Book Synopsis Big Sky Rivers by : Robert Kelley Schneiders
Download or read book Big Sky Rivers written by Robert Kelley Schneiders and published by . This book was released on 2003 with total page 400 pages. Available in PDF, EPUB and Kindle. Book excerpt: To frame his story, Schneiders goes back to the nineteenth-century journals of fur traders and settlers and in the record of flora, fauna, floods, and human activity he finds evidence of rapid and disruptive change. Bison once had the greatest influence on the land, and Schneiders depicts an original bison and Indian trail networks on which were overlaid the first torts and towns and then the railroads, highways, and reservoirs that reconfigured the region forever.
Download or read book Rhythm of the Wild written by Kim Heacox and published by Rowman & Littlefield. This book was released on 2021-04-01 with total page 305 pages. Available in PDF, EPUB and Kindle. Book excerpt: From Kim Heacox, the acclaimed author of The Only Kayak and John Muir and the Ice That Started a Fire, comes Rhythm of the Wild, an Alaska memoir focused on Denali National Park. Music runs through every page of this book, as do stories, rivers and wolves. At its heart, Rhythm of the Wild is a love story. It begins in 1981 and ends in 2014, yet reaches beyond the arc of time. Author and mountaineer Jonathan Waterman has called Heacox “our northern Edward Abbey.” In this book we find out why. We hitchhike with Kim through Idaho, camp on the Colorado Plateau, and fly off the sand cliffs of Hangman Creek with a little terrier named Super Max, the Wonder Dog. We meet Zed, the Aborigine; Nine Fingers, the blues guitarist; and Adolph Murie, the legendary wildlife biologist, who dared to say that wolves should be protected, not persecuted. Kim also reprises in this book his friend Richard Steele, a beloved character from The Only Kayak. Some books are larger than their actual subject—this is one. Part memoir, part exploration of Denali’s inspiring natural and human history, and part conservation polemic, Rhythm of the Wild ranges from funny to provocative. It’s a celebration of—and a plea to restore and defend—the vibrant earth and our rightful place in it.

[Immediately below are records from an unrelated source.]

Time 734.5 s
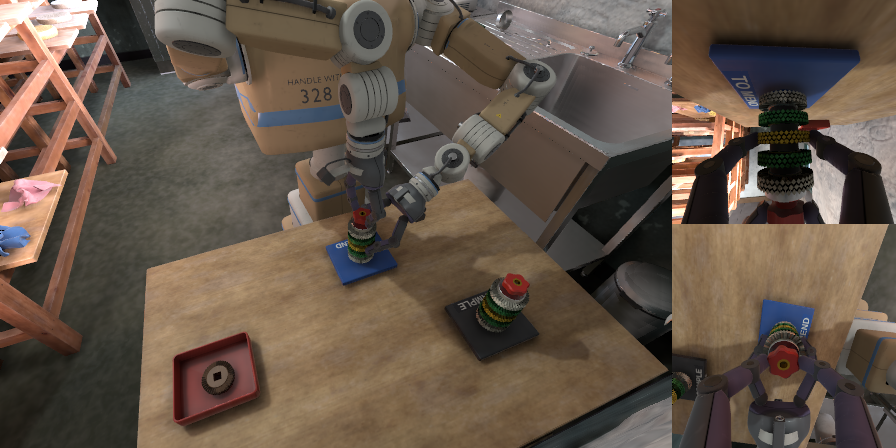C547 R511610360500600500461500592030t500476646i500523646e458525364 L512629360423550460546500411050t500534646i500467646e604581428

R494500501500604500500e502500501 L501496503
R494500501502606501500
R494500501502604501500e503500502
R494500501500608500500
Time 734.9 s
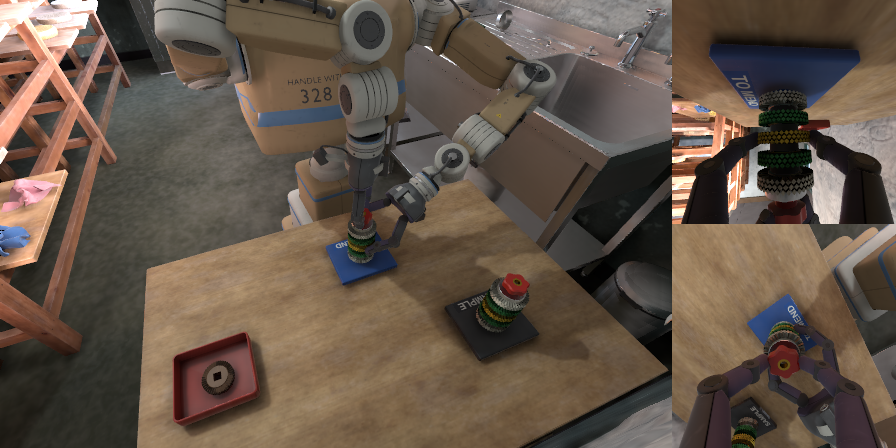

Download or read book Billboard written by and published by . This book was released on 1968-03-16 with total page 92 pages. Available in PDF, EPUB and Kindle. Book excerpt: In its 114th year, Billboard remains the world's premier weekly music publication and a diverse digital, events, brand, content and data licensing platform. Billboard publishes the most trusted charts and offers unrivaled reporting about the latest music, video, gaming, media, digital and mobile entertainment issues and trends.